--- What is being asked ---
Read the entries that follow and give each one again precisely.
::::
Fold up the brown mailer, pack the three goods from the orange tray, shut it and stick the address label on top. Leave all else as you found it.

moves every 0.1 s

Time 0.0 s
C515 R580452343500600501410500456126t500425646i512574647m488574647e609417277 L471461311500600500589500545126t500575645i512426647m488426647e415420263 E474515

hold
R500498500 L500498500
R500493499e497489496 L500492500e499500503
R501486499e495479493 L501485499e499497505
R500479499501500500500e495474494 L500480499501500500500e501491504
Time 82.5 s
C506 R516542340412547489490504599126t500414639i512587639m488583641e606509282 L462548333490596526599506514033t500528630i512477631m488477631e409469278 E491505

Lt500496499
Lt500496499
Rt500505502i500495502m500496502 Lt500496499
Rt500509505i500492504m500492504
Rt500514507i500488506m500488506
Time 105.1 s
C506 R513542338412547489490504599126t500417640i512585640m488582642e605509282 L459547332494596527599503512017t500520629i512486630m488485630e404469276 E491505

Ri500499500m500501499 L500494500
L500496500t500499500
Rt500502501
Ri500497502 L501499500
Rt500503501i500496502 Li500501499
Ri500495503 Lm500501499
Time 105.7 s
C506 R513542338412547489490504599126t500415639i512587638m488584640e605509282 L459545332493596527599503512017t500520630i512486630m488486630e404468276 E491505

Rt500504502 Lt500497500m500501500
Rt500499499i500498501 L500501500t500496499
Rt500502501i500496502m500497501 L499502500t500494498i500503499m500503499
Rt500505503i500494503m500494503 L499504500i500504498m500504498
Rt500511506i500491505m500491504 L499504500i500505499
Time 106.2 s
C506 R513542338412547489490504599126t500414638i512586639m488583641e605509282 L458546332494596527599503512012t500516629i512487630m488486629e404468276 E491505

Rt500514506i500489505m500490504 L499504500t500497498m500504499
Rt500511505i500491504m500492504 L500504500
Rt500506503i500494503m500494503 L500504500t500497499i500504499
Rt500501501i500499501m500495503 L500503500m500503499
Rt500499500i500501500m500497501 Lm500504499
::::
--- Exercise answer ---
Fold up the brown mailer, pack the three goods from the orange tray, shut it and stick the address label on top. Leave all else as you found it.

moves every 0.1 s

Time 0.0 s
C515 R580452343500600501410500456126t500425646i512574647m488574647e609417277 L471461311500600500589500545126t500575645i512426647m488426647e415420263 E474515

hold
R500498500 L500498500
R500493499e497489496 L500492500e499500503
R501486499e495479493 L501485499e499497505
R500479499501500500500e495474494 L500480499501500500500e501491504
Time 82.5 s
C506 R516542340412547489490504599126t500414639i512587639m488583641e606509282 L462548333490596526599506514033t500528630i512477631m488477631e409469278 E491505

Lt500496499
Lt500496499
Rt500505502i500495502m500496502 Lt500496499
Rt500509505i500492504m500492504
Rt500514507i500488506m500488506
Time 105.1 s
C506 R513542338412547489490504599126t500417640i512585640m488582642e605509282 L459547332494596527599503512017t500520629i512486630m488485630e404469276 E491505

Ri500499500m500501499 L500494500
L500496500t500499500
Rt500502501
Ri500497502 L501499500
Rt500503501i500496502 Li500501499
Ri500495503 Lm500501499
Time 105.7 s
C506 R513542338412547489490504599126t500415639i512587638m488584640e605509282 L459545332493596527599503512017t500520630i512486630m488486630e404468276 E491505

Rt500504502 Lt500497500m500501500
Rt500499499i500498501 L500501500t500496499
Rt500502501i500496502m500497501 L499502500t500494498i500503499m500503499
Rt500505503i500494503m500494503 L499504500i500504498m500504498
Rt500511506i500491505m500491504 L499504500i500505499
Time 106.2 s
C506 R513542338412547489490504599126t500414638i512586639m488583641e605509282 L458546332494596527599503512012t500516629i512487630m488486629e404468276 E491505

Rt500514506i500489505m500490504 L499504500t500497498m500504499
Rt500511505i500491504m500492504 L500504500
Rt500506503i500494503m500494503 L500504500t500497499i500504499
Rt500501501i500499501m500495503 L500503500m500503499
Rt500499500i500501500m500497501 Lm500504499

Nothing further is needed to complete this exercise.